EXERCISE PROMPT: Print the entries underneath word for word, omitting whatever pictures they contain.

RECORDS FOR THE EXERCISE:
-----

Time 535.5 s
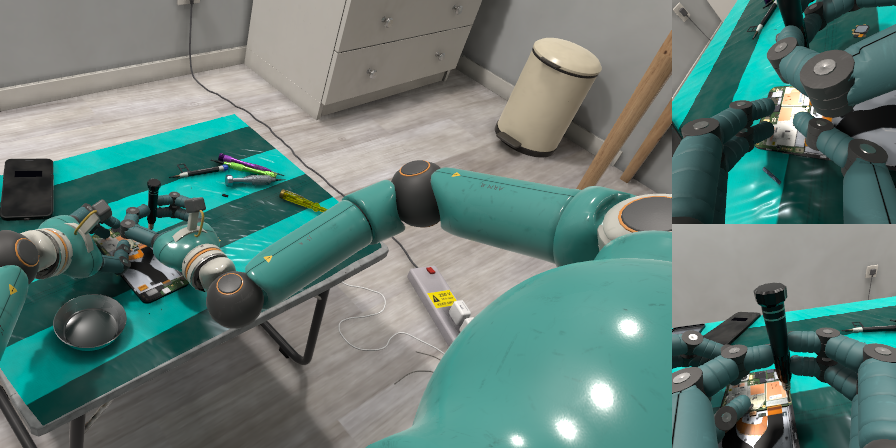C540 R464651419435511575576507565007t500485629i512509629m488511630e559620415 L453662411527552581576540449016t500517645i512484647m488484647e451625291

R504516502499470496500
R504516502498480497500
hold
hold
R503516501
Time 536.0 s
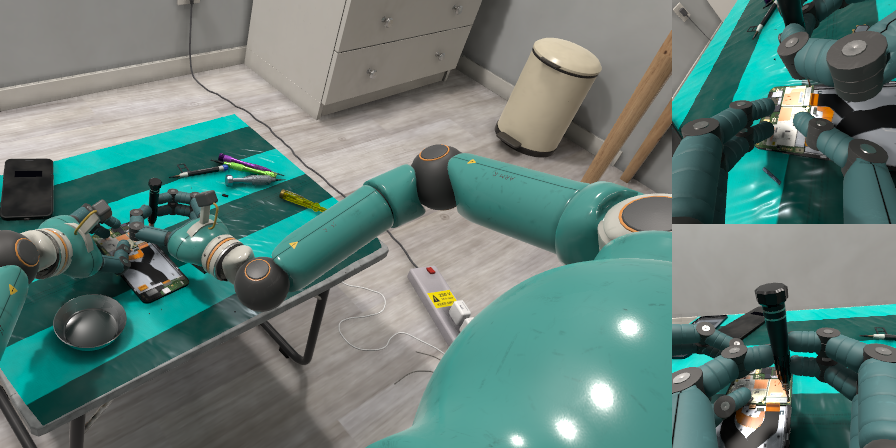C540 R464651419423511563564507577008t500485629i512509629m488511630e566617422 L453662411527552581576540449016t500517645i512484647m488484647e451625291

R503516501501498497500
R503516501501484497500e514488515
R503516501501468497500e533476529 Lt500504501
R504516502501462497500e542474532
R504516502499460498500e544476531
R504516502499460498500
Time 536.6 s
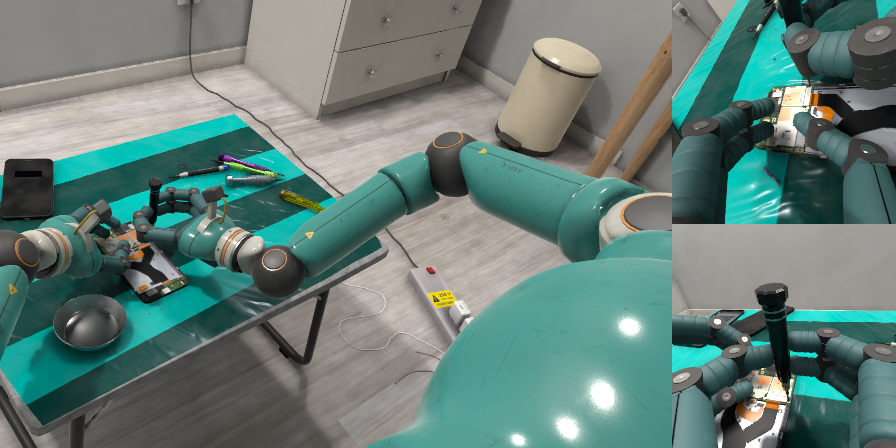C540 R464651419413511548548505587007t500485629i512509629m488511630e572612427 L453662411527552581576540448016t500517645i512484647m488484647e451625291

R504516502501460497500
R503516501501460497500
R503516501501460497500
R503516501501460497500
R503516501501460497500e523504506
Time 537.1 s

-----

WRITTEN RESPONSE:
Time 535.5 s
C540 R464651419435511575576507565007t500485629i512509629m488511630e559620415 L453662411527552581576540449016t500517645i512484647m488484647e451625291

R504516502499470496500
R504516502498480497500
hold
hold
R503516501
Time 536.0 s
C540 R464651419423511563564507577008t500485629i512509629m488511630e566617422 L453662411527552581576540449016t500517645i512484647m488484647e451625291

R503516501501498497500
R503516501501484497500e514488515
R503516501501468497500e533476529 Lt500504501
R504516502501462497500e542474532
R504516502499460498500e544476531
R504516502499460498500
Time 536.6 s
C540 R464651419413511548548505587007t500485629i512509629m488511630e572612427 L453662411527552581576540448016t500517645i512484647m488484647e451625291

R504516502501460497500
R503516501501460497500
R503516501501460497500
R503516501501460497500
R503516501501460497500e523504506
Time 537.1 s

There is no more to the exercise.